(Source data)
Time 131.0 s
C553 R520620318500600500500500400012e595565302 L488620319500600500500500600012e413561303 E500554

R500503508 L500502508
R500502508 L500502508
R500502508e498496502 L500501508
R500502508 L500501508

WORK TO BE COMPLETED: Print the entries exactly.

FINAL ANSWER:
Time 131.0 s
C553 R520620318500600500500500400012e595565302 L488620319500600500500500600012e413561303 E500554

R500503508 L500502508
R500502508 L500502508
R500502508e498496502 L500501508
R500502508 L500501508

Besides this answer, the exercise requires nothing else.